Глядя ему в глаза, я послал свою мысль:
«Я не хозяин, я друг!»
«Друг?..» – недоуменно донеслось в ответ.
Я постарался объяснить:
«Друг может помочь. Друг не нападет и не причинит боль. Друг может накормить, но не будет приказывать!»
Недоумение ушло из глаз кэльва, и я почувствовал, что он понял.
«Друг», – пришла ко мне его мысль, наполненная какой-то уверенностью.
Серый кэльв медленно подошел ко мне и потерся о ногу, как большой домашний кот. Осмелившись, я протянул руку и провел пальцами по его густой шерсти. Кэльв замер. Я наклонился и заглянул ему в глаза. В них не было неприязни или злости, только недоумение. Приободрившись, я продолжил гладить его по шерсти, положа вторую руку на загривок и ласково почесывая там. Пушистик расслабился, а потом и вовсе зажмурился, и на меня хлынула волна удовольствия и радости.

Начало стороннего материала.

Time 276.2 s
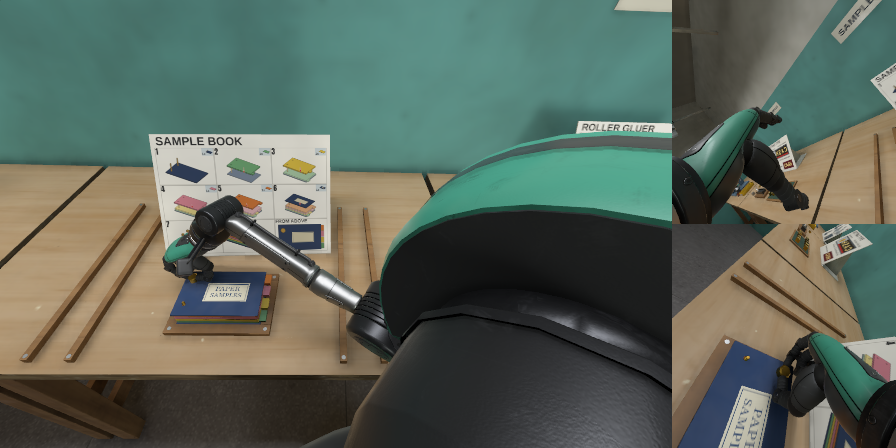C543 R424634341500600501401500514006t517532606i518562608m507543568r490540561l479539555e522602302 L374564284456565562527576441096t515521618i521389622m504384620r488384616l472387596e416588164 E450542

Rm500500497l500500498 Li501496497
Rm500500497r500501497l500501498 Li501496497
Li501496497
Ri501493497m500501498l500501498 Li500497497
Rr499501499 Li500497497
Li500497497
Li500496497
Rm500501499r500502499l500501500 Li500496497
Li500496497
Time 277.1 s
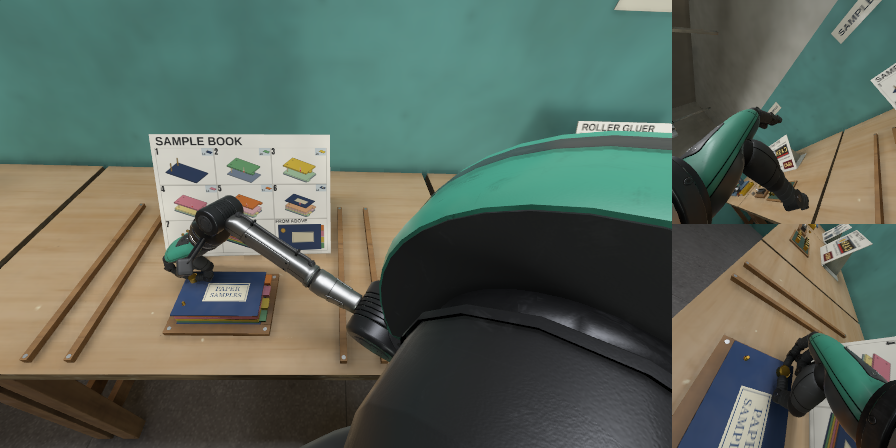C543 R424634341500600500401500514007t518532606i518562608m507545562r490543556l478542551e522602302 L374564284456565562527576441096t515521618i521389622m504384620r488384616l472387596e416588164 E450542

Так я стоял еще несколько минут, гладя вконец расслабившегося кэльва, который уже начал урчать, как большая кошка. Друге кэльвы, прервав трапезу, тоже стали подходить ко мне, требуя, чтобы я и их приласкал. Мне это было несложно, а потому я, скинув сумки, опустился на колени, гладя диких котов и получая от них ощущение невыразимого счастья. Некоторые, зажмурившись, стояли молча, другие урчали от удовольствия, один даже облизал в благодарность мне лицо. Язык дикой кошки оказался очень жестким и шершавым, поэтому в дальнейшем я не позволял им это делать. В конце концов, перечесав больше десятка кэльвов, и не по одному разу, я с сожалением поднялся, передав им свою мысль:
«Простите, ребята, мне нужно уходить».